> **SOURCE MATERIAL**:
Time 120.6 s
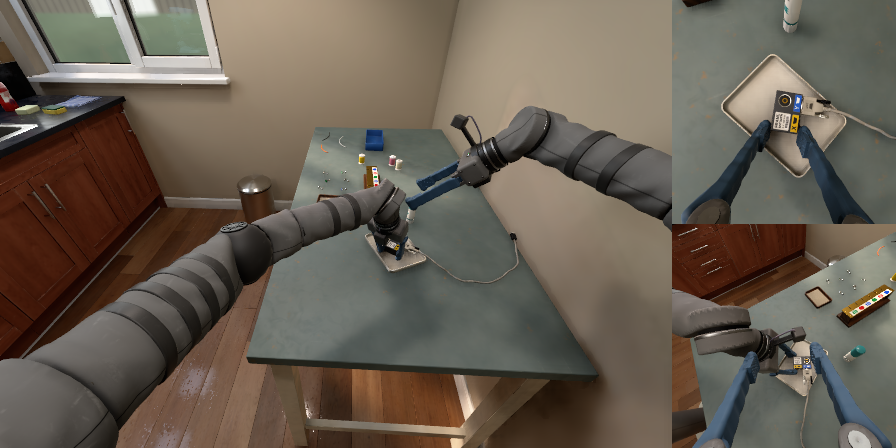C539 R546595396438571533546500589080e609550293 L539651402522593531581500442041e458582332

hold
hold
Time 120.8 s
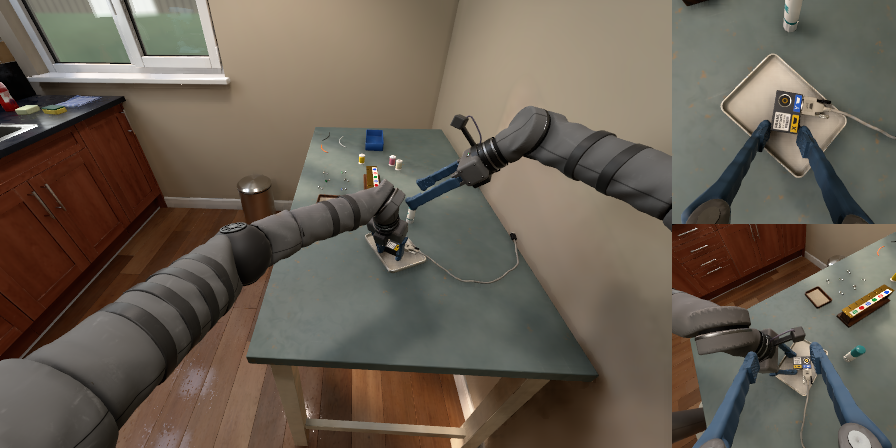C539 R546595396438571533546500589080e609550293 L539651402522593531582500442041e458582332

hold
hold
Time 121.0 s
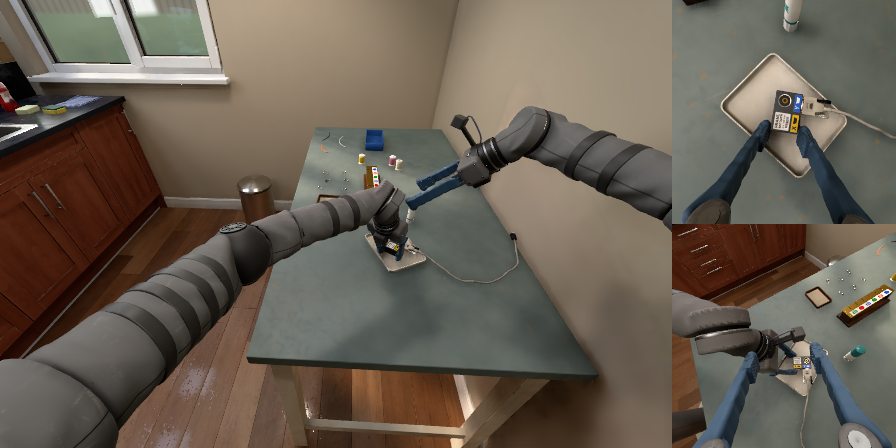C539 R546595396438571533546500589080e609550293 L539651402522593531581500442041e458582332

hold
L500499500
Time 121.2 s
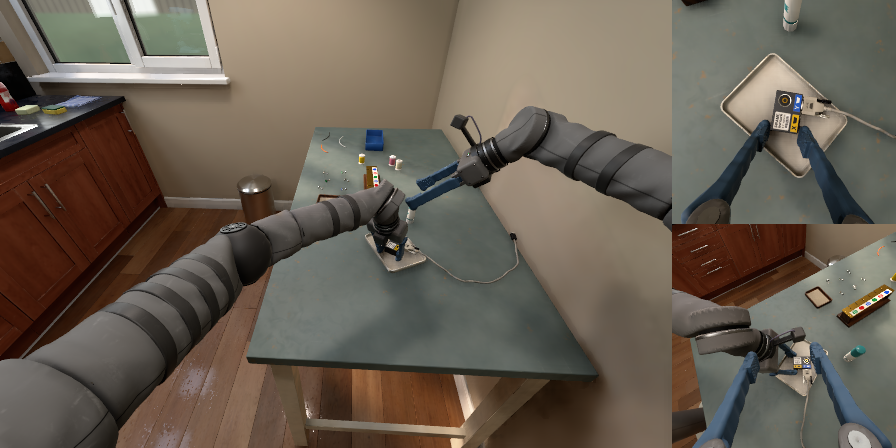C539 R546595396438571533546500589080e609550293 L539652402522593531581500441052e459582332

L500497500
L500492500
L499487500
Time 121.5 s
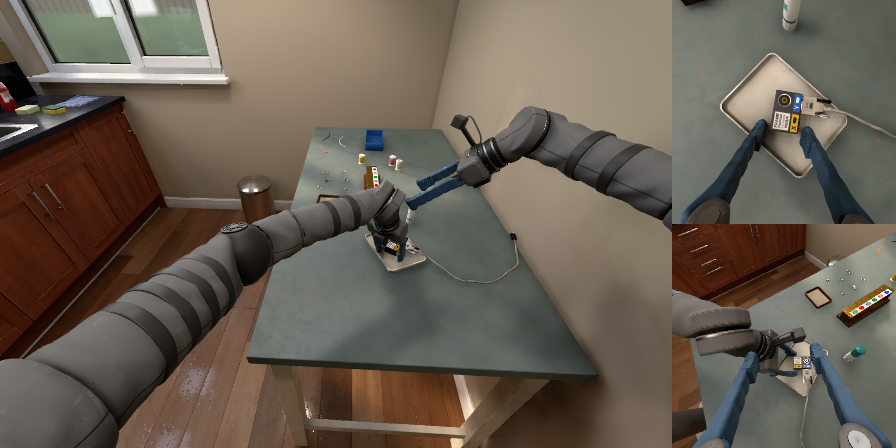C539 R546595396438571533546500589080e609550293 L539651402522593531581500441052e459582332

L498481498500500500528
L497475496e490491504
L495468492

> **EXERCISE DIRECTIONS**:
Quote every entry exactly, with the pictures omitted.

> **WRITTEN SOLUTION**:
Time 120.6 s
C539 R546595396438571533546500589080e609550293 L539651402522593531581500442041e458582332

hold
hold
Time 120.8 s
C539 R546595396438571533546500589080e609550293 L539651402522593531582500442041e458582332

hold
hold
Time 121.0 s
C539 R546595396438571533546500589080e609550293 L539651402522593531581500442041e458582332

hold
L500499500
Time 121.2 s
C539 R546595396438571533546500589080e609550293 L539652402522593531581500441052e459582332

L500497500
L500492500
L499487500
Time 121.5 s
C539 R546595396438571533546500589080e609550293 L539651402522593531581500441052e459582332

L498481498500500500528
L497475496e490491504
L495468492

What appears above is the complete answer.